On the other side are foreign interests, such as Israel, the USA, Europe, etc., who see this emerging revolution as an opportunity to weaken the regime’s influence in the region. This influence, as mentioned before, extends as far as Central America, but it is most prominent in Iraq, Syria, Lebanon, Palestine, and Yemen.
The IRGC supports the al-Hashd al-Shaabi (PMU) in Iraq, National Defence Forces and Hezbollah in Syria and Lebanon, Palestinian Islamic Jihad (PIJ) in the West Bank, Hamas in Gaza, and the Houthis in Yemen. It also supports the regimes in Venezuela and Russia with military assistance, the latter demonstrated recently by the supply of drones to Russian forces fighting in Ukraine. Each group and offer of support from the state is used to undermine the peace of other nations, often at the cost of tens of thousands of lives.
What can the international community do to help?
Some solutions that international observers can find to deal with the current crisis outside of support for protestors is listing the IRGC as a terrorist organization. The IRGC provides the backbone for the regime’s despotism. Targeting the organization and top military individuals with sanctions and barring their agents from entry into EU states is an important step in dismantling the security apparatus. The only way that these protests are likely to succeed is through both a local grassroots movement by the people and international pressure against the security apparatus of the state.
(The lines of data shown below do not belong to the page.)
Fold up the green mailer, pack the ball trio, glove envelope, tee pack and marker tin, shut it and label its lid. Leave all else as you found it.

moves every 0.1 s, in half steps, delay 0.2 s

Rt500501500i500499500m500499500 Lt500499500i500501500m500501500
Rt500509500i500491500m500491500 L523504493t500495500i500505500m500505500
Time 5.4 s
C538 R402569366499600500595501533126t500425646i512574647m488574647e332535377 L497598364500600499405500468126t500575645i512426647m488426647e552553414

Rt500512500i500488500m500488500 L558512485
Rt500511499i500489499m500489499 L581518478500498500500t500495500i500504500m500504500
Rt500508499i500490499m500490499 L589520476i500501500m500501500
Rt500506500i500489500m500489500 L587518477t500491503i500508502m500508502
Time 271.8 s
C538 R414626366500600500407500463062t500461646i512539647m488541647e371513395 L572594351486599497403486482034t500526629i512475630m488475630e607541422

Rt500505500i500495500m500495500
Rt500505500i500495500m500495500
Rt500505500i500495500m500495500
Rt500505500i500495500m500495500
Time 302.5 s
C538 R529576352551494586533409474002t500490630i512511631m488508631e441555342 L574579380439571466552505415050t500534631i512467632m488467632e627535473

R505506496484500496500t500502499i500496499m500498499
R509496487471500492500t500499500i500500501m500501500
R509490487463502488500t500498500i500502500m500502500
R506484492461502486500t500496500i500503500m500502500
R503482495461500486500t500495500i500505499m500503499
Dismantling the infrastructure that keeps this regime in power is of vital importance in this regard.
Access to internet is another vital consideration. The regime is throttling dissemination of information on the protests by denying the people access to social media. We have access to snippets from Telegram channels, but that comes at the expense of brave people inside the country that share videos and messages to loved ones outside the country via encrypted services. Helping to provide access is important, whether this is done through smuggling of unfettered net uplinks through things like Starlink or otherwise. Iranian authorities are enforcing a system of censorship to contain the extent of protests.
Helping to facilitate the establishment of a representative body for the Iranian people will give direction to the protests. A new constitution drafted in concert with representatives of the protesters that can negotiate the inclusion of the concerns of minorities historically disenfranchised is a concrete step in the right direction. Action in the form of protest is not enough to overthrow the regime. There needs to be action in form of conversation, debate, negotiation, and concerted action that combines various elements of unity across Iran’s vast community. This united front needs political momentum, international support and directed pressure against the regime to push the balance in favor of Iran’s people.
The case for revolution in Iran is evident. The Ayatollah regime is a destabilizing force not only inside Iran but also outside the country. Supporting popular protests and aiding the transition away from the regime towards a more stable and, hopefully, more democratic multiethnic country is preferable. The Ayatollah regime poses not only a local threat but also an international threat that perpetuates suffering and instability wherever it operates. This is why those who believe that Iran and its people deserve to exist and thrive in a prosperous country, free of theocratic despotism, need to pay attention to what this regime is doing and assist our fellow humans in the transition towards an Iran free of the Ayatollah.